Pada Selasa, 24 Juni 2025, Departemen Sejarah telah melaksanakan seminar dengan judul “70 Tahun Konferensi Bandung: Dekolonisasi, Pengetahuan, dan Solidaritas Internasional”. Seminar berjalan selama tiga jam lebih, dari jam 10.00 hingga 13.00 WIB, dan dilaksanakan di Ruang Sidang I, Gedung Poerbatjaraka, FIB UGM. Acara dihadiri oleh tiga pembicara, yakni Dr. Wildan Sena Utama, Rachmi Diyah Larasati, dan Ita Fatia Nadila, dan seorang moderator, yakni Ayu Wulandari.
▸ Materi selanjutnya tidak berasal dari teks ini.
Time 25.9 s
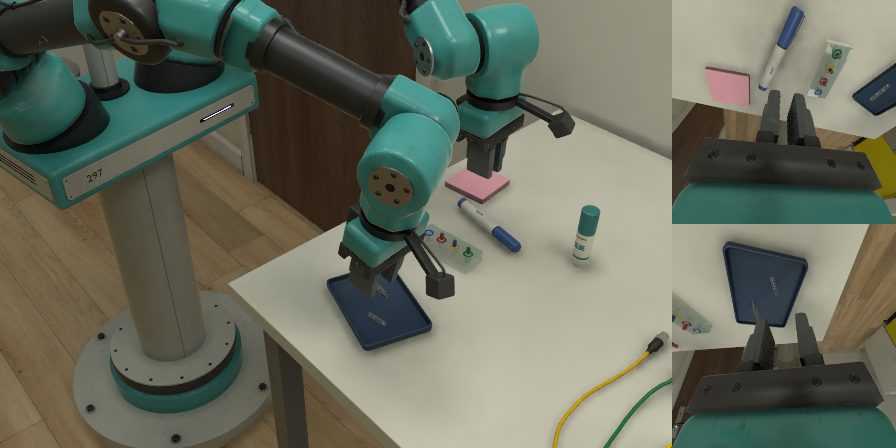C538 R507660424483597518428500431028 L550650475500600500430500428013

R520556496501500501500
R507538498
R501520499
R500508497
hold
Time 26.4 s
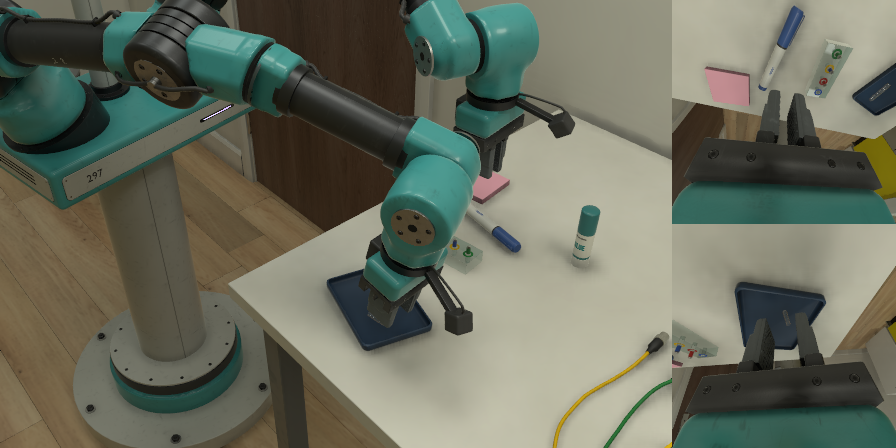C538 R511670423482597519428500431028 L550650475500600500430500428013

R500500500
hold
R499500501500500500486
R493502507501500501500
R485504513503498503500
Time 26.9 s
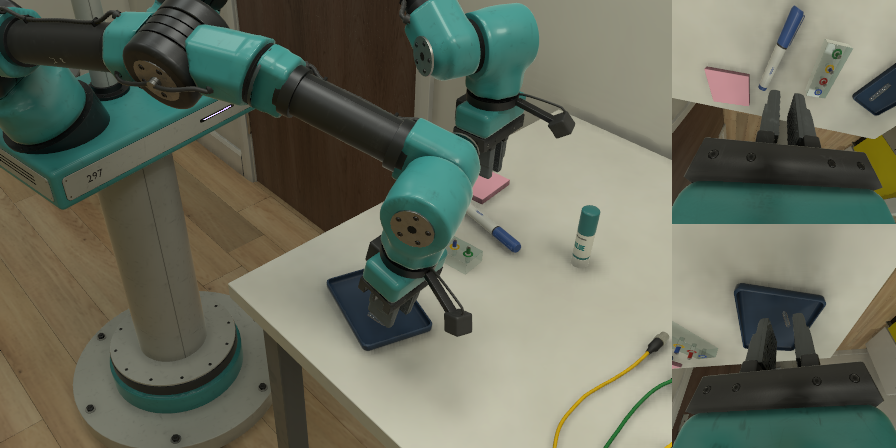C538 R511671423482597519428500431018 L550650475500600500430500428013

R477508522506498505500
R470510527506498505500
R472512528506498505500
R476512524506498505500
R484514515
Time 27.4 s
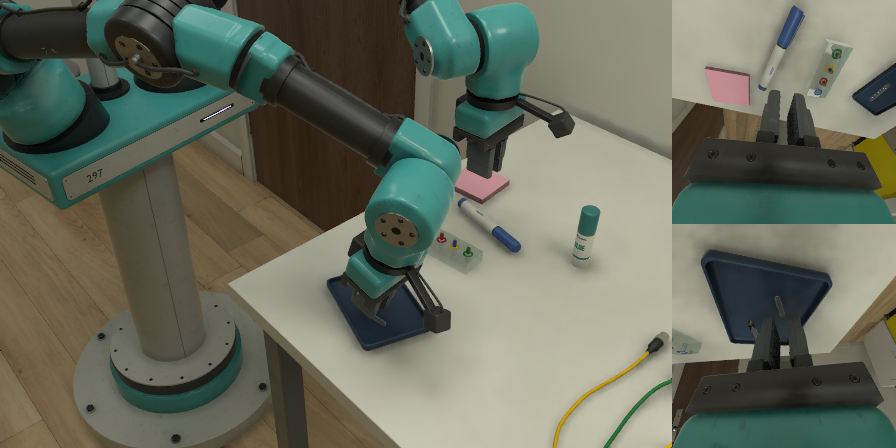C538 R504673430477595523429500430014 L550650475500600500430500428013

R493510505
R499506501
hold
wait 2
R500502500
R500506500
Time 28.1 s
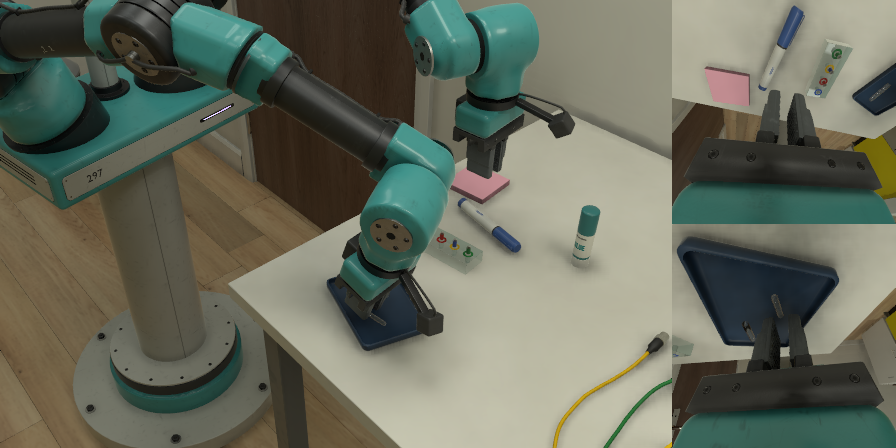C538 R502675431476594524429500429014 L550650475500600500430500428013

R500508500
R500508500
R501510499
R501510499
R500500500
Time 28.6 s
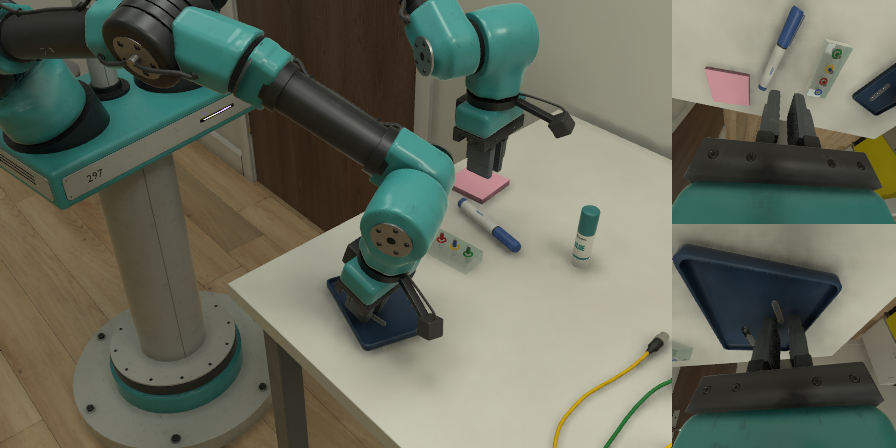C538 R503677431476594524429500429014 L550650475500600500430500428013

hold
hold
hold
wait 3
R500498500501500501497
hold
Materi pertama disampaikan oleh Dr. Wildan Sena Utama. Dalam presentasinya, ia berpendapat akan bagaimana Konferensi Asia-Afrika (KAA) menciptakan “momen Bandung”, yang melihat kekuatan kolektif dari berbagai negara dunia ketiga, baik yang sudah merdeka (seperti India dan Libya), maupun yang belum (seperti Pantai Gading). Kekuatan kolektif ini dipusatkan kepada usaha untuk mendokolonisasi tatanan dunia secara sistematis. Beberapa hal tersebut dilakukan melalui penawaran pendidikan gratis tanpa melihat latar belakang muridnya, dan penekanan kolonialisme terhadap realitas kebudayaan Asia-Afrika, seperti masyarakat Libya yang lebih fasih berbahasa Prancis ketimbang bahasa ibunya, yakni Arab.
Materi kedua kemudian disampaikan oleh Rachmi Diyah Larasati. Ia mengelaborasikan terkait dampak kolonialisme terhadap Dunia Selatan secara keseluruhan. Semisal, kolonialisme menstigmatisasikan berbagai masyarakat di Dunia Selatan melalui eksotisme dan orientalisme. Materi terakhir kemudian dibawa oleh Ita Fatia Nadia. Dalam materinya, Ita mengungkap pentingnya peran aktif perempuan Indonesia dalam gerakan dekolonisasi, terutama pada tahun 50-an, yang melihat partisipasi langsung dari delegasi perempuan dari Indonesia di berbagai konferensi internasional.
Seminar ini penting untuk diperhatikan karena telah menyoroti akan gerakan dekolonialisasi yang sudah terbentuk sedari lama. Selain itu, seminar ini menjadi refleksi penting akan sejauh mana gerakan dekolonialisasi hingga dewasa kini telah terjadi.